Advanced breast cancer, liquid biopsy for evaluation of Esr1 mutations
An integrated approach to neoplasia with liquid biopsy can assure patients firstly thanks to a dedicated fund and then with the inclusion in the Essential Levels of Care of a correct diagnosis and appropriate therapy: the proposals of a Consensus with oncologists and anatomo-pathologists
by Umberto Malapelle *, Giuseppe Curigliano **, Carmine Pinto ***
Key points
The analysis of epidemiological data on advanced breast cancer (Cma) - 'locally advanced' (stage III) and 'metastatic' (stage IV) - shows that about 37.000 women live in Italy with this neoplasm in an aggressive form: the percentage of patients diagnosed with de novo metastatic disease is 6-7%, while it is estimated that 20-30% of tumour cases initially diagnosed at an early stage will undergo subsequent recurrence and systemic spread ("Linee guida Carcinoma Mammario Avanzato, 2023" Aiom).

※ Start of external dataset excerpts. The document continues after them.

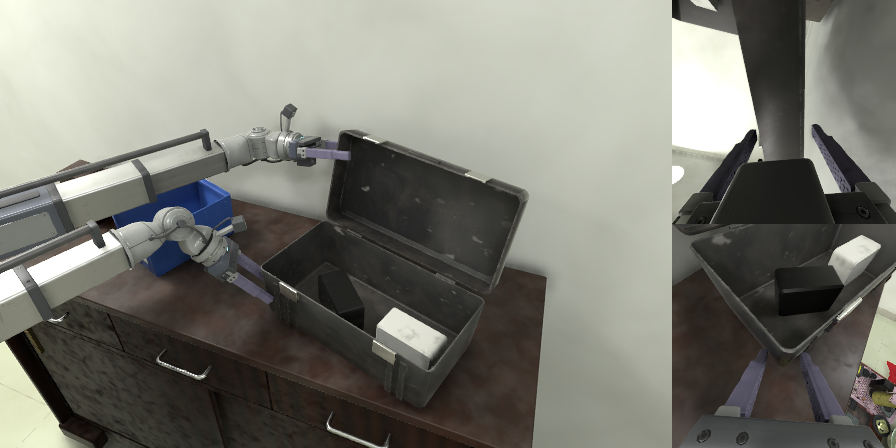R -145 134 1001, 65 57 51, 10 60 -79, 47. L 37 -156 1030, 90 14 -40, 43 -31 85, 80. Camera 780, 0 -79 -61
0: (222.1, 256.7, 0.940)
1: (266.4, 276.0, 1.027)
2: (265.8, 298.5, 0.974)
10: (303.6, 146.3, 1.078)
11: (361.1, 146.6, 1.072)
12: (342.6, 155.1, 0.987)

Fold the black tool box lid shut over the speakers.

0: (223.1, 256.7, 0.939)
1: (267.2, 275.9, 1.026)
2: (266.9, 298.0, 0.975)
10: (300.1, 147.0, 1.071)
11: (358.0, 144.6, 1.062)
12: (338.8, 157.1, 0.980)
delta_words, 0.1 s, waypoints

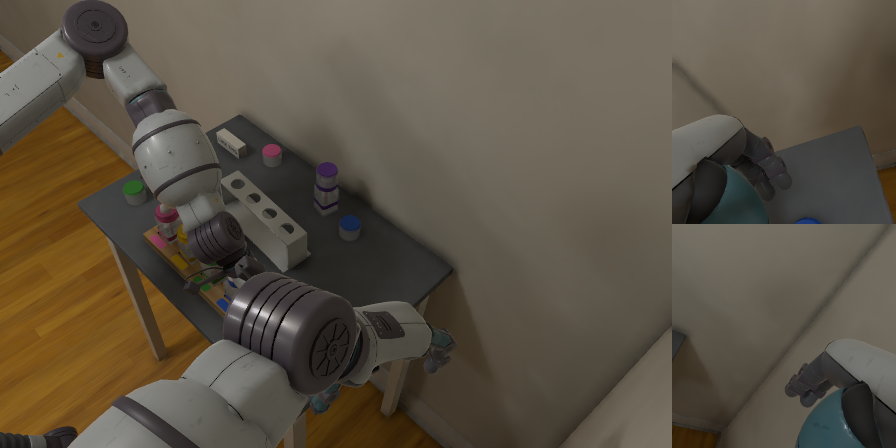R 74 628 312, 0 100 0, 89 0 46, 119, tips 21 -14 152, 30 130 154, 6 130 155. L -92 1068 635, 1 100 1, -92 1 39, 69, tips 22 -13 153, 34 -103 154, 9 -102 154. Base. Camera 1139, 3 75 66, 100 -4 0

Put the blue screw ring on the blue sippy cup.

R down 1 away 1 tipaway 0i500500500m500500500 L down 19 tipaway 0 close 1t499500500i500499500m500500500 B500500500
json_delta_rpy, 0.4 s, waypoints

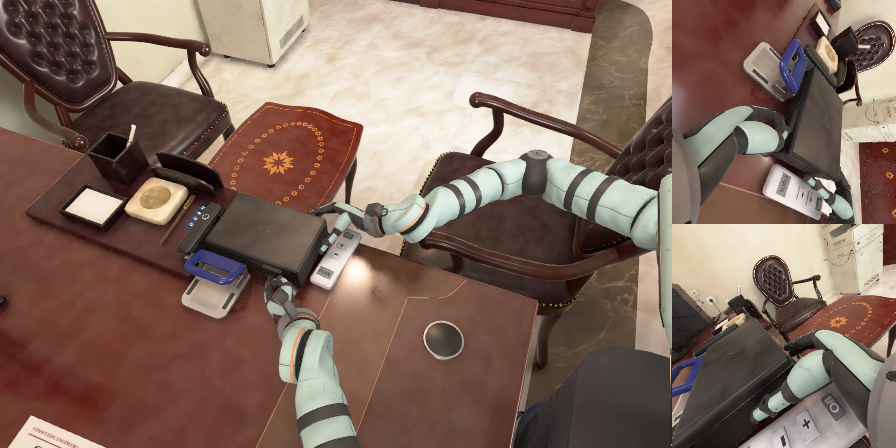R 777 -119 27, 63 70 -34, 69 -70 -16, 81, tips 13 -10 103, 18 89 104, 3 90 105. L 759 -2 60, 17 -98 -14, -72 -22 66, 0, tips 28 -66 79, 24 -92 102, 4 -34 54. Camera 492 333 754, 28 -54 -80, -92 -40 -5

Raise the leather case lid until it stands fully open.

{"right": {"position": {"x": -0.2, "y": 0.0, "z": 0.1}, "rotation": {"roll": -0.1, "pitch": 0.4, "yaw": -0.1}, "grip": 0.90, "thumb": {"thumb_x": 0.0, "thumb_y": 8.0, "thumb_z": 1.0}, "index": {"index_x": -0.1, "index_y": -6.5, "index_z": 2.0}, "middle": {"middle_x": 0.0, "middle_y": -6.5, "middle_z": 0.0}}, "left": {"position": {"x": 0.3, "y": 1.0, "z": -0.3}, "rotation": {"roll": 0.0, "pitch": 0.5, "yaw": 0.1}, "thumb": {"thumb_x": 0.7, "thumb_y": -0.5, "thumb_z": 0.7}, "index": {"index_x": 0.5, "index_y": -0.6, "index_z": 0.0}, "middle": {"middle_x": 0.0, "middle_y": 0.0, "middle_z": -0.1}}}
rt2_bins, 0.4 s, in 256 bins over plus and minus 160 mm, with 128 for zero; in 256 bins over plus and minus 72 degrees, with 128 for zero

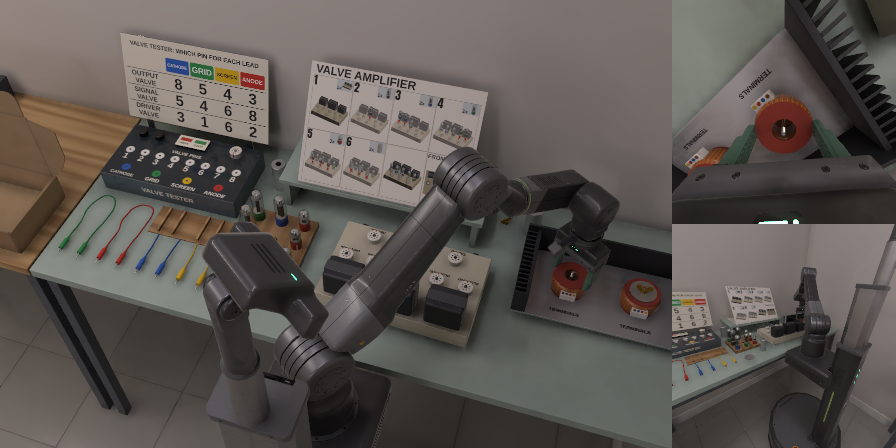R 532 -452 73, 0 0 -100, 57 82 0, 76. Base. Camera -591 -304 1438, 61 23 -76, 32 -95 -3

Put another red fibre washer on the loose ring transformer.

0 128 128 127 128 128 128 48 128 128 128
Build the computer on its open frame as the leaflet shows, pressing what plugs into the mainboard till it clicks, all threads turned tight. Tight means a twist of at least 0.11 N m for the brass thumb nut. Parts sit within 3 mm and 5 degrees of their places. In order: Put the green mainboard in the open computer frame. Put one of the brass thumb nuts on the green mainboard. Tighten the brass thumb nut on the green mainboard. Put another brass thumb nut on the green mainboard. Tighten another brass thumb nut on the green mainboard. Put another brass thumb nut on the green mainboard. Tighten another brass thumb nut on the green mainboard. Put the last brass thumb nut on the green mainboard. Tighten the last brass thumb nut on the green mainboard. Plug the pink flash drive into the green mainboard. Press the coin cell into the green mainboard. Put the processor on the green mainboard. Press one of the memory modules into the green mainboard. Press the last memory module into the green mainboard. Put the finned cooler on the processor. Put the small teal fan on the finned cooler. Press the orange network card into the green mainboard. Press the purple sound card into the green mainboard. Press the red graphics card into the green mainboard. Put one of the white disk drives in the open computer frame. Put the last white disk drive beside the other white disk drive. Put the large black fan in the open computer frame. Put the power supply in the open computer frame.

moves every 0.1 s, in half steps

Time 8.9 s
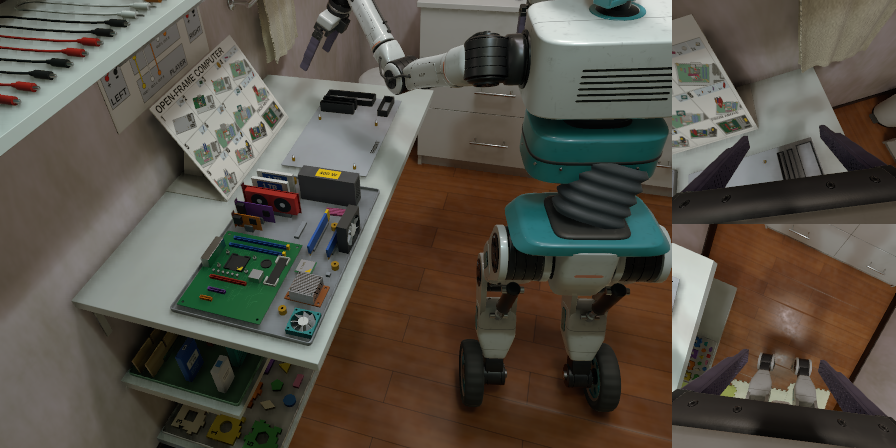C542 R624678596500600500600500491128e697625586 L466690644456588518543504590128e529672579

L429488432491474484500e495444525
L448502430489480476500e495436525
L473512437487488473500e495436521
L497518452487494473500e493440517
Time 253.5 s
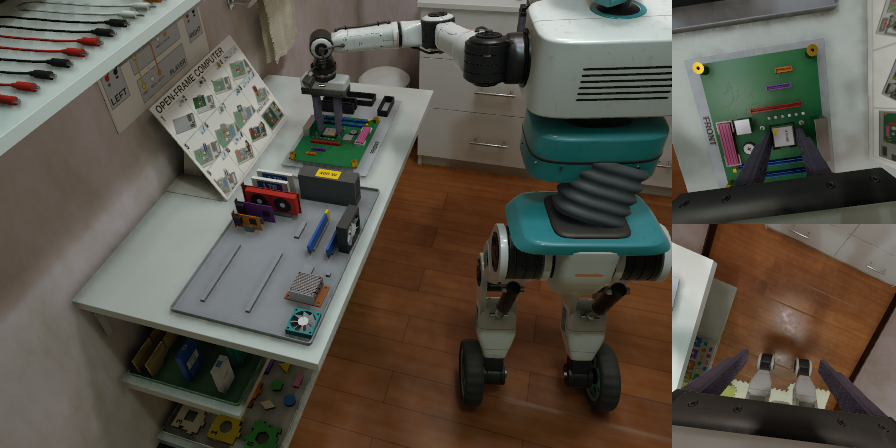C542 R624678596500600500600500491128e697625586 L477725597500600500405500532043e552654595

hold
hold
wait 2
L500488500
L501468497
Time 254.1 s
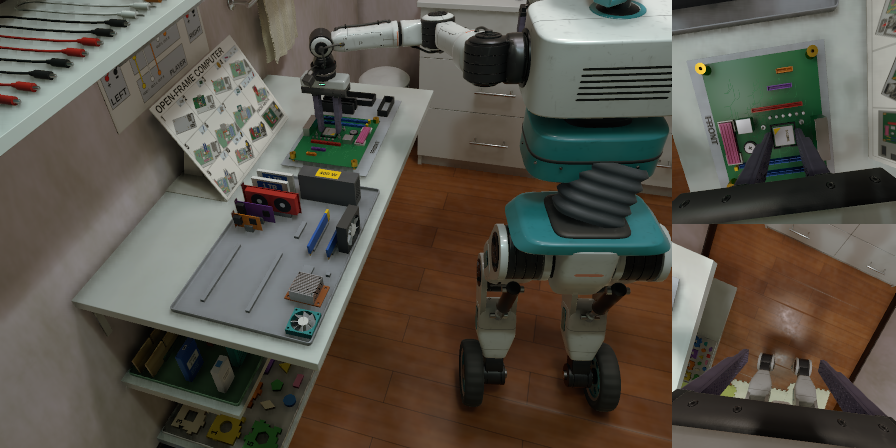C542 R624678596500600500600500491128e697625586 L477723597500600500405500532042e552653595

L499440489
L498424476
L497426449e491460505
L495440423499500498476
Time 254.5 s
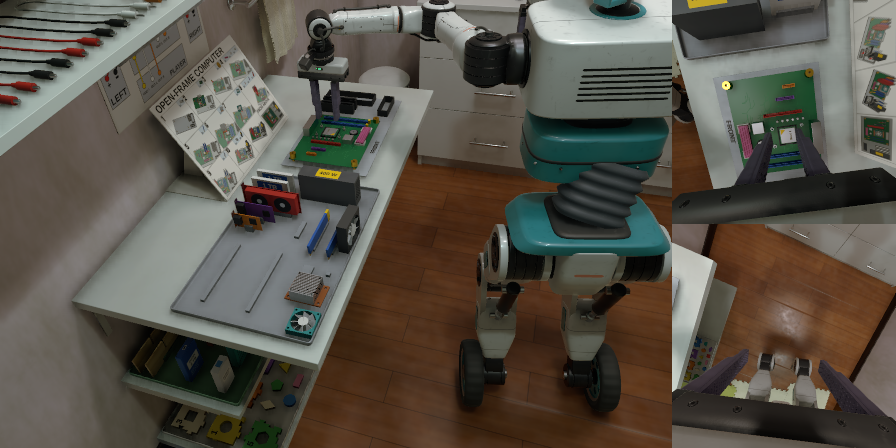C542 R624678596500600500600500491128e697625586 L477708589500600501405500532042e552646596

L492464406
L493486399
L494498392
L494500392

With reference to the morphological classification of breast cancer lesions supplemented with the determination of the receptor profile of the neoplasm, HRpositive/HER2negative (HR+/HER2-) tumours are estimated in 70% of these patients.
NGS Platforms and Esmo Recommendations
The spread of next-generation gene sequencing (NGS) platforms has contributed substantially to the development of new therapeutic pathways closely dependent on the spread of new biomarkers that play a key role in defining the choice of the most appropriate treatment in relation to the molecular aspects of the malignancy.
The 2024 recommendations of the European Society for Medical Oncology (Esmo), which regulate the use of NGS platforms in clinical practice, indicate as mandated the genotyping of the following biomarkers in HR+/HER2- CMA patients: PIK3CA and ESR1 mutations (estimated prevalence for both alterations 30-40%), PTEN and ATK1 mutations, with prevalence data in 7% and 5% of cases, respectively. Furthermore, germline BRCA 1-2 test profiling (4%), which plays a strategic role in both hereditary genetic risk management and familial prevention, should be performed in all metastatic patients who have not been evaluated in the early stages of disease.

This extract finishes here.